Глядя на потного толстяка, его круглое, растерянное немного лицо с нависшим над широким галстуком подбородком, Лаврентьев не мог и предположить фамилию, которую тот назовет.
«Моргунов, Михаил… Мишка!»
И словно много лет назад, он ощутил под рубашкой, там, где до сих пор прощупывался след ожога, продолговатый шрам, прикосновение раскаленного металла.
– Лаврентьев.
– Наш друг, – добавил любезно, но не совсем точно Сергей Константинович.
Ни прозвучавшая фамилия, ни расплывчатая рекомендация режиссера не сказали ничего Моргунову, и он посмотрел на Лаврентьева, как и на всех остальных, кроме Марины, с вежливым доброжелательством, не обратив внимания на его дрогнувший голос.
Да, они могли пятнадцать раз встретиться на улице – бывший крепыш подросток, яростно метнувшийся тогда на Лаврентьева из глубины подвала с огненной кочергой, и ненавистный ему гестаповец с пистолетом в руке, в блестящем реглане и черной фуражке с низко надвинутым на лоб козырьком, лица которого Мишка не рассмотрел и не запомнил, – могли встретиться и не узнать друг друга.
Столики сдвинули между тем, все уселись и почувствовали себя свободнее.
– Может быть, шампанского по случаю знакомства? – предложил Саша, одолживший некую сумму у соседки, поклонницы кинематографа.
– Да не стоит, по-моему. Жарко очень, – отказался Моргунов.
– Я на тех же позициях, – поддержал режиссер, – разве что Марина рискнет?
– Я завязала, – ответила девушка с шутливой серьезностью.
– Выходит, сухой закон, – подытожил Сергей Константинович и обратился к Моргунову: – Прежде всего, дорогой Михаил Иванович…
– Васильевич, – поправил тот.
– Простите. Благодарим вас, Михаил Васильевич, что нашли время повидаться с нами. Вы, я слышал, на ответственной работе в промышленности. А мы, как видите, затеяли с помощью вашего земляка картину о событиях, участником которых вы, так сказать…
– Ну уж и участник, – покачал головой Моргунов. – Это он меня, землячок, за волосы притянул.
– Крепко, видно, тянул, – заметил Сергей Константинович, глядя на лысеющую голову Моргунова.
Марина фыркнула.
– Он парень настойчивый, – улыбнулся, понимая шутку, Моргунов.
– Вы прочитали сценарий?
– Читал.
– Каково ж ваше мнение?
– Мнение? Положительное. Люди сражались геройски. Головы сложили, а дело свое сделали. Спасибо, что помните о них.
– Но вы знали их лично.
– Как сказать… О том, что Шумов главный, я, например, не знал. А Константина Пряхина знал хорошо.
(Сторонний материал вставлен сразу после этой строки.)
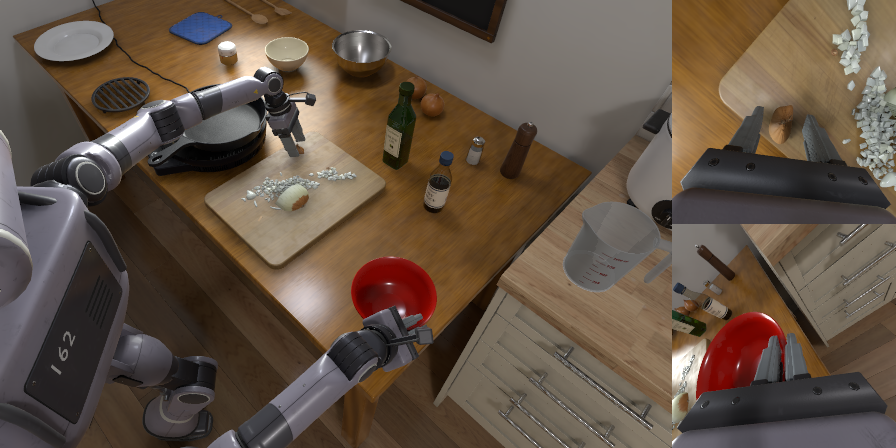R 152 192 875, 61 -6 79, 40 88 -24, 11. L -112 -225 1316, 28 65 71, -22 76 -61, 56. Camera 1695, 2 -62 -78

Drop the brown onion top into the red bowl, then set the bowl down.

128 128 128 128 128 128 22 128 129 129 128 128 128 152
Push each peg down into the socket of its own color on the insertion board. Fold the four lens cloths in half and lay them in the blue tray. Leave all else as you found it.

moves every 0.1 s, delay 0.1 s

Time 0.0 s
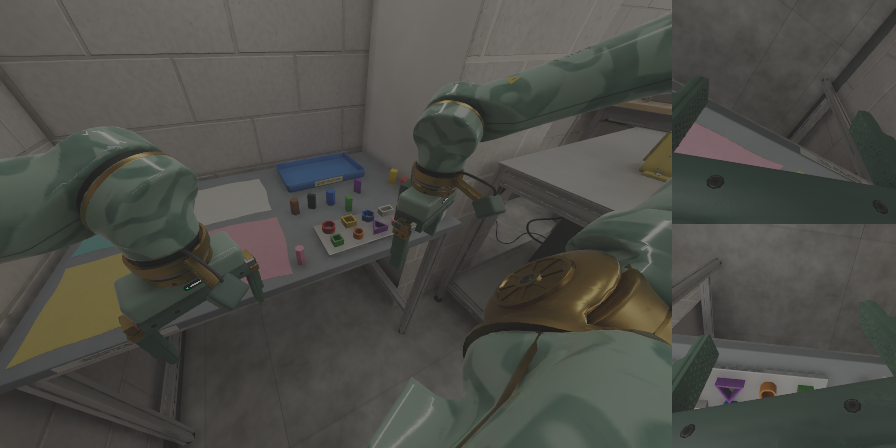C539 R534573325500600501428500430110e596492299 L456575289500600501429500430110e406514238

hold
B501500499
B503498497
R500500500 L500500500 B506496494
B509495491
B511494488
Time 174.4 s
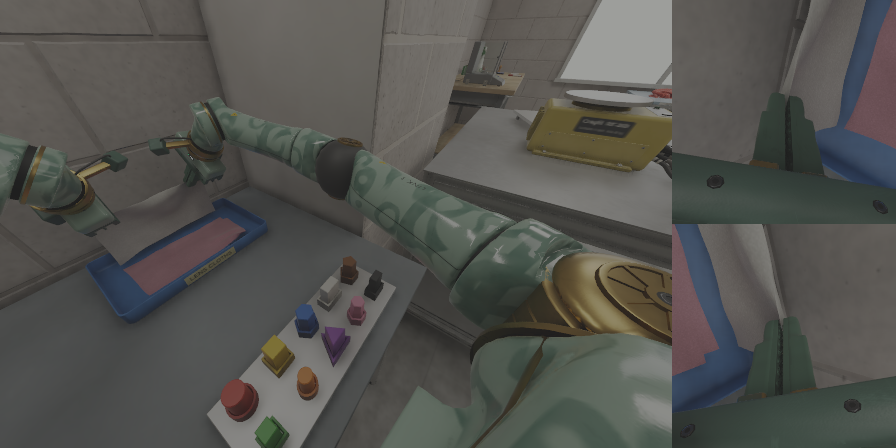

Состоял в его группе.
– И девушку погибшую знали?
Моргунов посмотрел на Марину.
– Знал.
Сергей Константинович перехватил взгляд.
– Что, непохожа? – усмехнулся он.
– Лена не такая была.
«Начинается», – подумал режиссер.
– А какая же?
И тут все услышали неожиданное от этого добродушного с виду человека:
– Красивее.
Марина вспыхнула.
Моргунов и сам не знал, как это случилось. Он не любил обижать людей и понимал прекрасно, что сказал обидное, но вот сорвалось, не мог он представить на месте Лены эту фифу.
Всем стало неловко.
– Терпите, Мариночка, – утешил Сергей Константинович, – это издержки вашей работы.
– Я понимаю, – сказала она, чувствуя, как горят щеки, – я все понимаю… Вы, наверно… любили ее?
Это была новая неожиданность – так не вязалась внешность Моргунова с обликом влюбленного юноши.
«Заработал, – подумал Михаил Васильевич, – сморозил и заработал».
– Я? – переспросил он, не зная, что ответить, и подозревая насмешку. Но насмешки не было, как не было и дерзости в ее вопросе, было чисто женское моментальное понимание сути. – Правда, девушка, любил. Смешно, да?
И он вытер платком лоб.
Лаврентьев, на которого никто не смотрел, откинулся на спинку стула и чуть прикрыл глаза. Теперь только он понял все, что происходило тогда в подвале, понял, в каком состоянии находился Мишка. Так что же сделал он для этого человека, которому, как и Лаврентьеву, предстояло остаться в живых и жить? Лишил святого права расквитаться за нестерпимую муку? Или спас его человеческое достоинство? Остановил зло, разорвал цепочку, как сказал режиссер?…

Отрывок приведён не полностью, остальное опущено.